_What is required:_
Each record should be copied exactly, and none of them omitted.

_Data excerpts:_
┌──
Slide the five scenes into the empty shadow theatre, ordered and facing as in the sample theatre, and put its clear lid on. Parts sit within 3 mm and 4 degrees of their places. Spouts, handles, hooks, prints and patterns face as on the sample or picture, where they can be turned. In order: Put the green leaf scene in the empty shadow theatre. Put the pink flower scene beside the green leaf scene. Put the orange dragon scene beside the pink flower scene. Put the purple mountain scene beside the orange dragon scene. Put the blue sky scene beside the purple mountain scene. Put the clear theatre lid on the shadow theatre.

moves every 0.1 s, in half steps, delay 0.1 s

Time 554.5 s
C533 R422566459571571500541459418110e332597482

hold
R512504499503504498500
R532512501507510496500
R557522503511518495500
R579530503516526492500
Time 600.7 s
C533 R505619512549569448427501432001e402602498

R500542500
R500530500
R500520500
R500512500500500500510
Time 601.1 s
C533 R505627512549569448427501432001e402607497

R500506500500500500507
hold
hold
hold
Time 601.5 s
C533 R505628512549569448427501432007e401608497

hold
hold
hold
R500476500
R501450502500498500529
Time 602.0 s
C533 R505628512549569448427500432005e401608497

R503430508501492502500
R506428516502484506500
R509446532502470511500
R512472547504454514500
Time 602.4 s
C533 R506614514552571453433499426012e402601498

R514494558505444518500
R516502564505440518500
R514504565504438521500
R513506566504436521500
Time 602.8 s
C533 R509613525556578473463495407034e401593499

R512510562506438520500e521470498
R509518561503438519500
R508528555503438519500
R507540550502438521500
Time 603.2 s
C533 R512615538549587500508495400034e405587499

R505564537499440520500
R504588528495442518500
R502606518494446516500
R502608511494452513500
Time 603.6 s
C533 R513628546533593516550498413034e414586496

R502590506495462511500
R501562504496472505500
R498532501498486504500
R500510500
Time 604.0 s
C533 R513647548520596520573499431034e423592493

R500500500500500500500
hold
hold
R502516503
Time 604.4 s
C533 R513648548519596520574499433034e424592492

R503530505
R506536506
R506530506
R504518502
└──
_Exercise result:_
Slide the five scenes into the empty shadow theatre, ordered and facing as in the sample theatre, and put its clear lid on. Parts sit within 3 mm and 4 degrees of their places. Spouts, handles, hooks, prints and patterns face as on the sample or picture, where they can be turned. In order: Put the green leaf scene in the empty shadow theatre. Put the pink flower scene beside the green leaf scene. Put the orange dragon scene beside the pink flower scene. Put the purple mountain scene beside the orange dragon scene. Put the blue sky scene beside the purple mountain scene. Put the clear theatre lid on the shadow theatre.

moves every 0.1 s, in half steps, delay 0.1 s

Time 554.5 s
C533 R422566459571571500541459418110e332597482

hold
R512504499503504498500
R532512501507510496500
R557522503511518495500
R579530503516526492500
Time 600.7 s
C533 R505619512549569448427501432001e402602498

R500542500
R500530500
R500520500
R500512500500500500510
Time 601.1 s
C533 R505627512549569448427501432001e402607497

R500506500500500500507
hold
hold
hold
Time 601.5 s
C533 R505628512549569448427501432007e401608497

hold
hold
hold
R500476500
R501450502500498500529
Time 602.0 s
C533 R505628512549569448427500432005e401608497

R503430508501492502500
R506428516502484506500
R509446532502470511500
R512472547504454514500
Time 602.4 s
C533 R506614514552571453433499426012e402601498

R514494558505444518500
R516502564505440518500
R514504565504438521500
R513506566504436521500
Time 602.8 s
C533 R509613525556578473463495407034e401593499

R512510562506438520500e521470498
R509518561503438519500
R508528555503438519500
R507540550502438521500
Time 603.2 s
C533 R512615538549587500508495400034e405587499

R505564537499440520500
R504588528495442518500
R502606518494446516500
R502608511494452513500
Time 603.6 s
C533 R513628546533593516550498413034e414586496

R502590506495462511500
R501562504496472505500
R498532501498486504500
R500510500
Time 604.0 s
C533 R513647548520596520573499431034e423592493

R500500500500500500500
hold
hold
R502516503
Time 604.4 s
C533 R513648548519596520574499433034e424592492

R503530505
R506536506
R506530506
R504518502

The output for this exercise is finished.